The Bank of Greece, in cooperation with lenders, intends to set limits on mortgage amounts in relation to the commercial value of the property and the monthly instalment to be paid by new borrowers.
The limits will be more flexible for first-time buyers – those taking out a mortgage for the first time to buy a property – with the aim of making it easier for them to buy a property on credit.
According to Ekathimerini’s sources, the new limits for the housing market concern the amount of the loan that can be obtained, which cannot exceed 80% of the commercial value of the property, or 90% if it is a new buyer; and the instalments of the loan cannot exceed 40% of the disposable income, or 50% if it is a new buyer.

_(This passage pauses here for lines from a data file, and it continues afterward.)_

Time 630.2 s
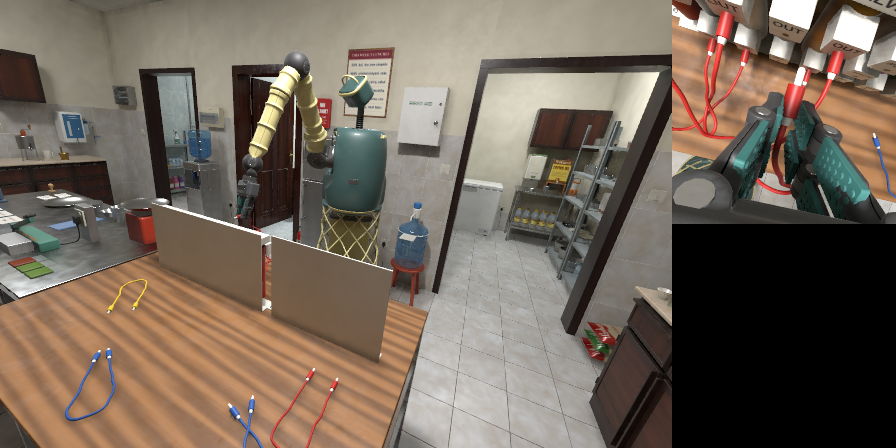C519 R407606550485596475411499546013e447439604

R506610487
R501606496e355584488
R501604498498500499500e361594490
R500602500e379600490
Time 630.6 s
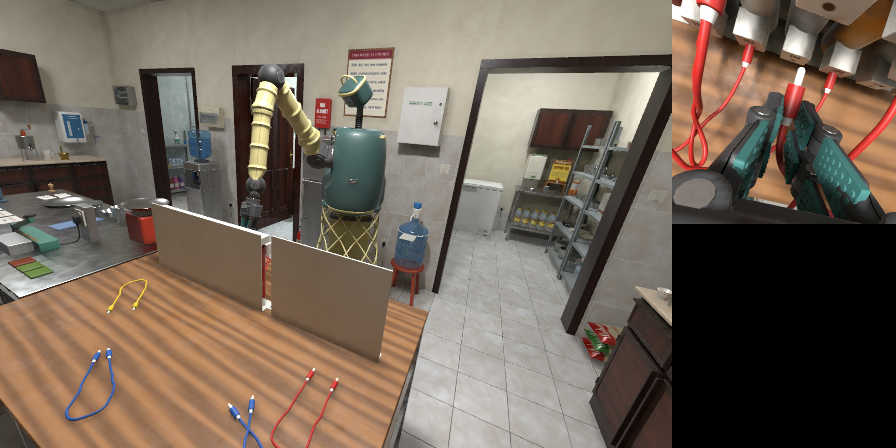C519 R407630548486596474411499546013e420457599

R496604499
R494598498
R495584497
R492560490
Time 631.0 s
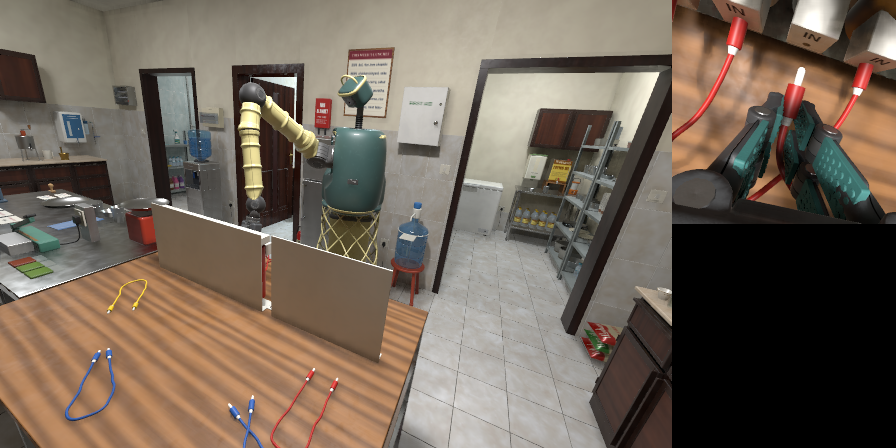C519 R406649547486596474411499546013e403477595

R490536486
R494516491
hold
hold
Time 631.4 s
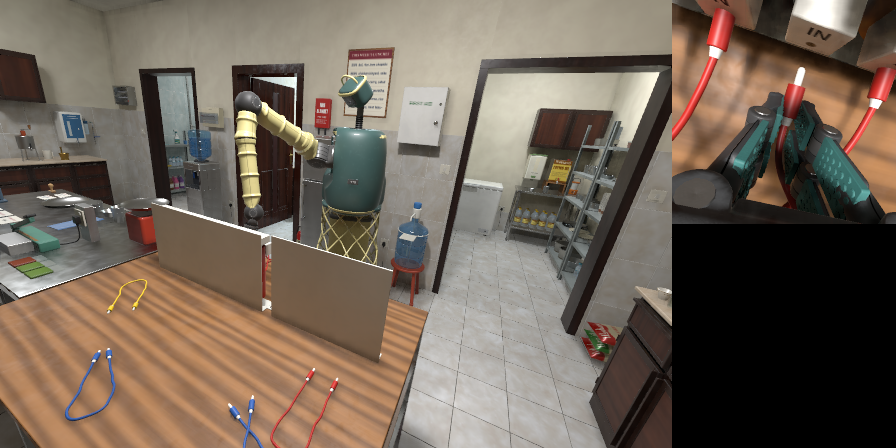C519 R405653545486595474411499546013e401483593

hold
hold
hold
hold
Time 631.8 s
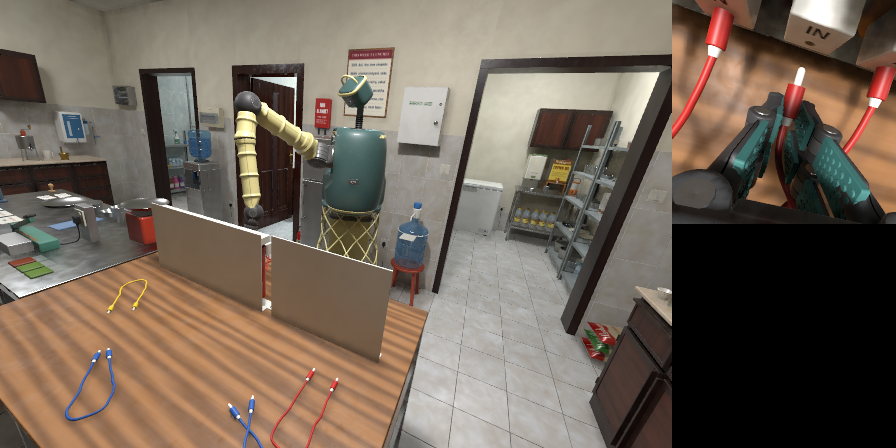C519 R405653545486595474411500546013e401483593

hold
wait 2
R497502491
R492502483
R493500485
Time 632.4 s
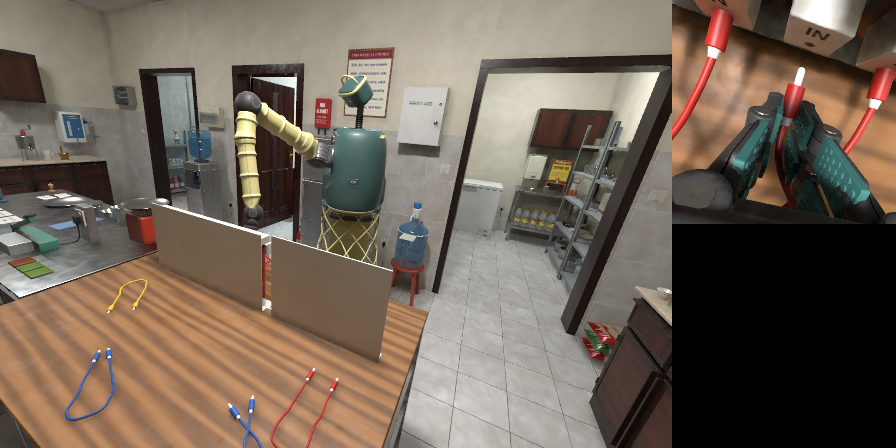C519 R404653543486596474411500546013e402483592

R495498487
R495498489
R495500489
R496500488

According to bank sources, the proposed measures will allow 10% of the total number of loans to be approved each year to exceed the above limits, provided that this is justified by the profile and financial situation of the prospective borrower.
The setting of limits on bank lending to the housing market is a measure used in most European countries and is expected to be introduced for the first time in this country.

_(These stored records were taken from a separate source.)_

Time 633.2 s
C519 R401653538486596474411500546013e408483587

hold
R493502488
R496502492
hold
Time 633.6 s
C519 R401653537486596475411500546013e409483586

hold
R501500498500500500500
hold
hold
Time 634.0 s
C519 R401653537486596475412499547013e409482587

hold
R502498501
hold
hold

Limiting the amount of the loan in relation to the value of the property will act as a buffer against a fall in commercial property prices that would jeopardise these loans, while the limit in relation to the average household’s cost of meeting housing needs will prevent over-borrowing.
The new limits will be “imposed” by a Bank of Greece decision to be issued in mid-March, and will be implemented from the beginning of 2025 to allow for the necessary adjustment by banks.
The measure will not overturn the lending policies of banks, which already apply similar rules to new loans they grant. According to disbursement data for 2023, 94% of the loans granted were for less than 80% of the value of the property.